IRENA, the International Renewable Energy Agency, puts the technically available global tidal resource at near 1 TW. That is for all types of tidal system, those using vertical tidal ranges (barrages and lagoons) and those based on tidal streams, using the horizontal ebbs and flows (tidal current turbines). In practice, local limitations, access problems and other constraints will limit what may actually be achievable. So how much might be available?

Large barrages are seen as expensive to build and likely to have major environmental impacts. But although large barrages are less favoured these days, there is over 500 MW of mostly barrage capacity in place globally, and some new tidal range projects are planned or proposed, for example several new barrages (around 3 GW in all) in South Korea and a 250 GW lagoon in the UK (across Swansea Bay), with maybe more to come, including a lagoon off Cardiff (maybe 2.5 GW). Tidal lagoons should have much less environmental impact than cross-estuary barrages, but the cost of energy may be higher. The Swansea project is claimed to need around £168/MWh (€233), more than for offshore wind, although larger projects would be cheaper, comparable to on-shore wind.

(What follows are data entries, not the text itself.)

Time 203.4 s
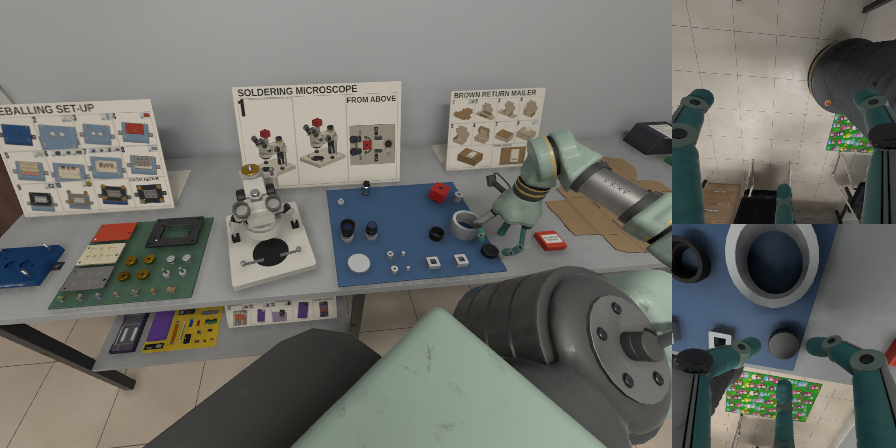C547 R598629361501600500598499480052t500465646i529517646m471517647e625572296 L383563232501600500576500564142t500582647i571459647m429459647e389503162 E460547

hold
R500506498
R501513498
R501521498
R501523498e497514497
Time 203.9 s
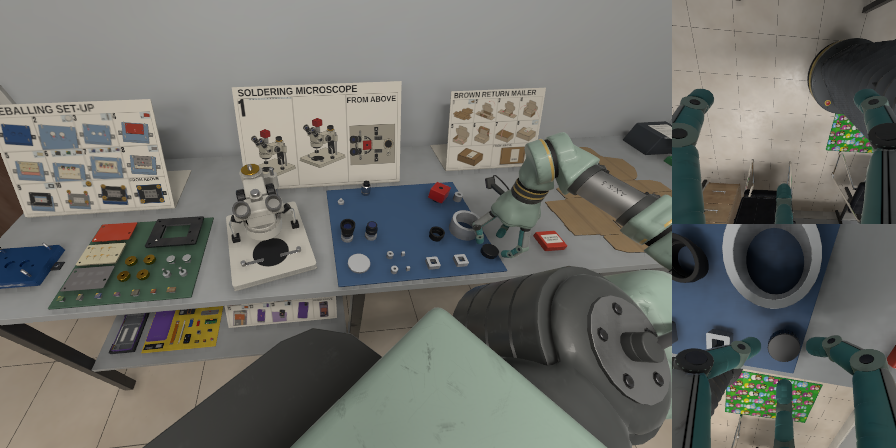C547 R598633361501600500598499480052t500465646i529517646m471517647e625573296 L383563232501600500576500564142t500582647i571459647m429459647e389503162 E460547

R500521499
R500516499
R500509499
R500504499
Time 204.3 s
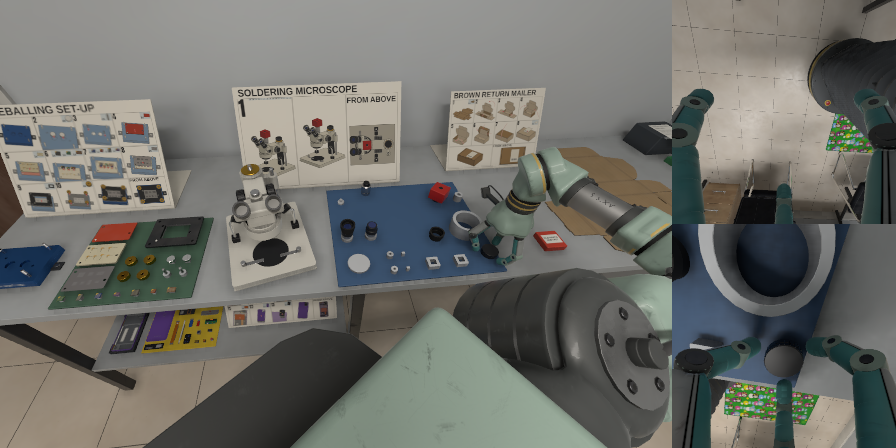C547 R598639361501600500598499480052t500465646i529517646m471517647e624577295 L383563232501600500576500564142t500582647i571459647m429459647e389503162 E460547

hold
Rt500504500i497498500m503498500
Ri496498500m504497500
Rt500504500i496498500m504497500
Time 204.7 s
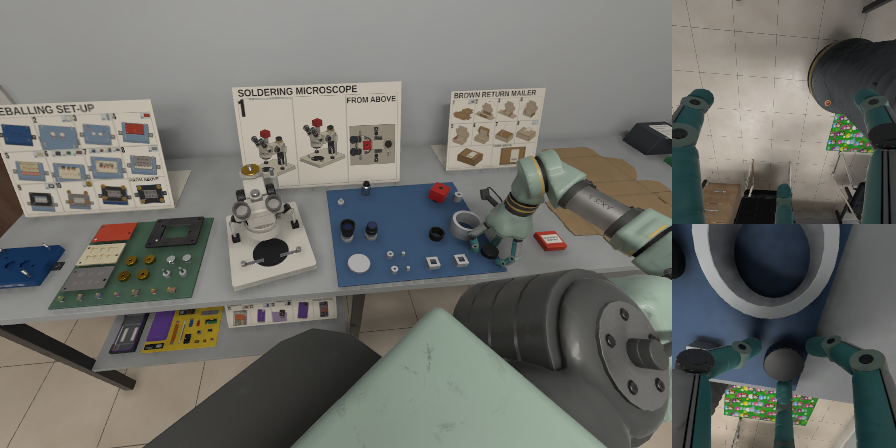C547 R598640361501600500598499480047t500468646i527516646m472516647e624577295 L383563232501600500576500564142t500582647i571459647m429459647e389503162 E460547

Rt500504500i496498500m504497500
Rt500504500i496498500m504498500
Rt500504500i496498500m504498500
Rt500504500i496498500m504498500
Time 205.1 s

It has been estimated that, overall, tidal range systems might supply 15% of UK electricity. Similar contributions might be made elsewhere. About 60 GW’s worth of potential medium-to-large tidal barrage sites have been identified by WEC globally, as well as up to 100 GW of very large sites in Siberia. With some large very speculative projects like this included, IRENA says there are over 100 GW of tidal range projects under consideration around the world. But it is not likely to be big in the near term.

By contrast, there are many tidal current turbine designs under test around the world, and one in semi-commercial operation (MCT’s SeaGen) in the UK. However, costs are still relatively high and only around 200 MW is expected to be in place globally by 2020. Nevertheless, IRENA says the long-term total global resource for tidal stream energy is much larger than for tidal range, although the full global resource hasn’t been looked at yet in detail outside Europe, where the resource has been estimated as at least 12 GW. But speculatively, Alstom has talked in terms of 100 GW globally. That may be an underestimate, but it depends on the cost.

IRENA suggests that, on the basis on some of the European studies, by 2020 tidal projects might be generating at between €0.17/kWh and €0.23/kWh although, it says, current demonstration projects suggested the levelised cost of energy (LCOE) would be in the range €0.25-0.47/kWh. The UK government’s Contracts for Difference subsidy system offers marine renewables like tidal stream projects a strike price of £305/MWh (€0.42/kWh or $0.44/kWh) and a protected allocation of contracts for up to 100 MW has been ring-fenced up to 2019.   That should encourage new projects to come forward and help prices to fall. Even so it will be a while before costs come down.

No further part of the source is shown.